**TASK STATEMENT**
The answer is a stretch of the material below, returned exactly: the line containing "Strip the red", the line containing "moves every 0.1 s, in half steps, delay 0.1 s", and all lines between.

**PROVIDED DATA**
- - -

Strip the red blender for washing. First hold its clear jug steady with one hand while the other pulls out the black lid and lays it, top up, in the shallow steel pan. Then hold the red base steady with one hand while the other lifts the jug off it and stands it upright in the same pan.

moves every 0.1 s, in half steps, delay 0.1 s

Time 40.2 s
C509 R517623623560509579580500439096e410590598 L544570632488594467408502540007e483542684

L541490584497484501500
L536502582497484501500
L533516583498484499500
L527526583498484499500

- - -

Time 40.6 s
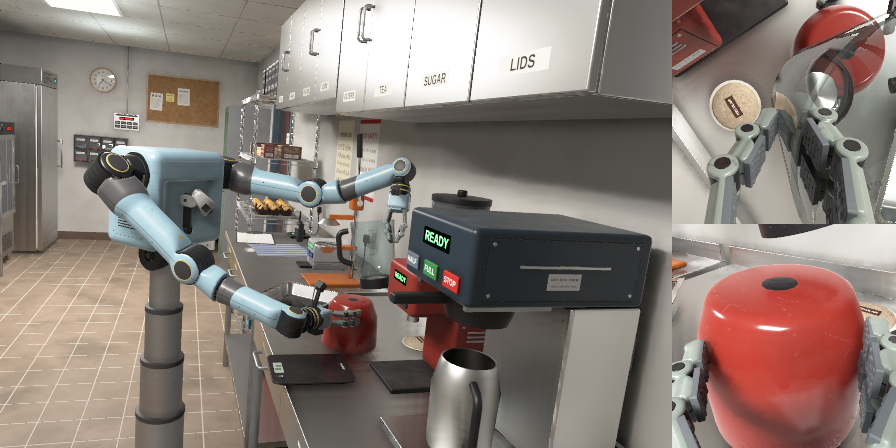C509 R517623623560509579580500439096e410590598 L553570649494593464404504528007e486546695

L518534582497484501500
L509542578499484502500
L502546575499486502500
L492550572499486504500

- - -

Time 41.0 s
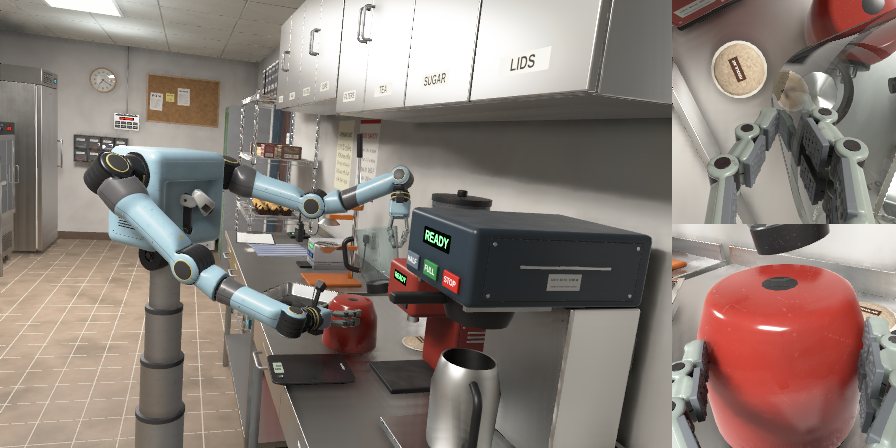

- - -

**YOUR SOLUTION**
Strip the red blender for washing. First hold its clear jug steady with one hand while the other pulls out the black lid and lays it, top up, in the shallow steel pan. Then hold the red base steady with one hand while the other lifts the jug off it and stands it upright in the same pan.

moves every 0.1 s, in half steps, delay 0.1 s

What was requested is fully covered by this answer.